Laura Poitras parvient à nous faire revivre de façon prodigieuse ces quelques heures avant que la vie d’un homme bascule vers une hypermédiatisation et devienne l’homme le plus recherché des Etats Unis. Les interviews en huis clos dans la chambre sont filmées dans une sérénité à l’opposé du choc médiatique qui va suivre et en cela le film montre très bien le mécanisme via lequel un évènement est mis en avant, l’effervescence qui suit l’annonce, les mobilisations qui se mettent en place, comme un roulement parfaitement huilé où tout semble possible parce que la machine collective se rassemble dans un élan solidaire. La meilleure réponse à l’orchestration diabolique de cette surveillance est bien ce ballet que forment soudain toutes ces personnes autour du néo-héros Snowden et qui laisse entrevoir une forme d’espoir face au machiavélisme qui nous écrase mais ne nous annihile pas. Pas encore.
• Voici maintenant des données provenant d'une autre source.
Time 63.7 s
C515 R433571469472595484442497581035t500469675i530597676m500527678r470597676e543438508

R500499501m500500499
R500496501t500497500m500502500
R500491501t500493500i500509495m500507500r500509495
Depuis Snowden est exilé en Russie qui n’a pas d’accord d’extradition avec les Etats Unis. Le film s’achève sur ce plan magnifique où on le voit avec sa compagne venue le rejoindre dans son isba, en train de cuisiner ensemble. La caméra les filme de l’extérieur et ils semblent être sous surveillance. Mais une surveillance bienveillante et choisie. Libres.